Tytuł wpisu w pamiętniku odchudzania:
A jednak ktoś czyta
16 stycznia 2006
To mój pierwszy wpis w Nowym Roku. Zaglądałam tu, ale nie mogłam, się zmobilizować, żeby coś napisać. Przerwa w pisaniu pamiętnika nieoznacza jednak przerwy w odchudzaniu. Bardzo owoli, ale waga spada. W niedzielę pierwszy raz od dłuższego czasu zobaczyłam na wadze piątkę z przodu. Tym tempem dojdę do swojej wymarzonej wagi do wiosny. W pamiętniku spotkała mnie niespodzianka.

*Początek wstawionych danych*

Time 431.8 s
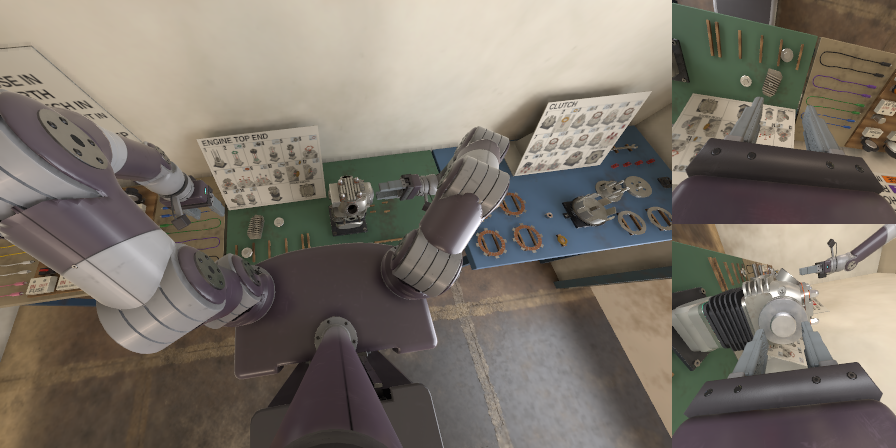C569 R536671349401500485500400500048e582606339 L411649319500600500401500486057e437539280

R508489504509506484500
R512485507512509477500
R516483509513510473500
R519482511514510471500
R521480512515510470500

Dodaliście zakładkę "lista odwiedzających". Zdziwiłam się kiedy zobaczyłam, że mimo braku aktualnych moich wpisów, ktoś tu zagląda i czyta. Bardzo mi miło. Więc warto pisać.
Eliza20
16 stycznia 2006, 10:28Bardzo dziękuję za Twój wpis w pamiętniku i milutkie słowa:-))Zaglądaj częściej jeśli możesz tu do nas.Wiedz że ja będe śledziła twoje potępy i trzymam ża Ciebie kciuki.Lepiej iśc małymi kroczkami do przodu niż sięcofać.POWODZENIA!!!!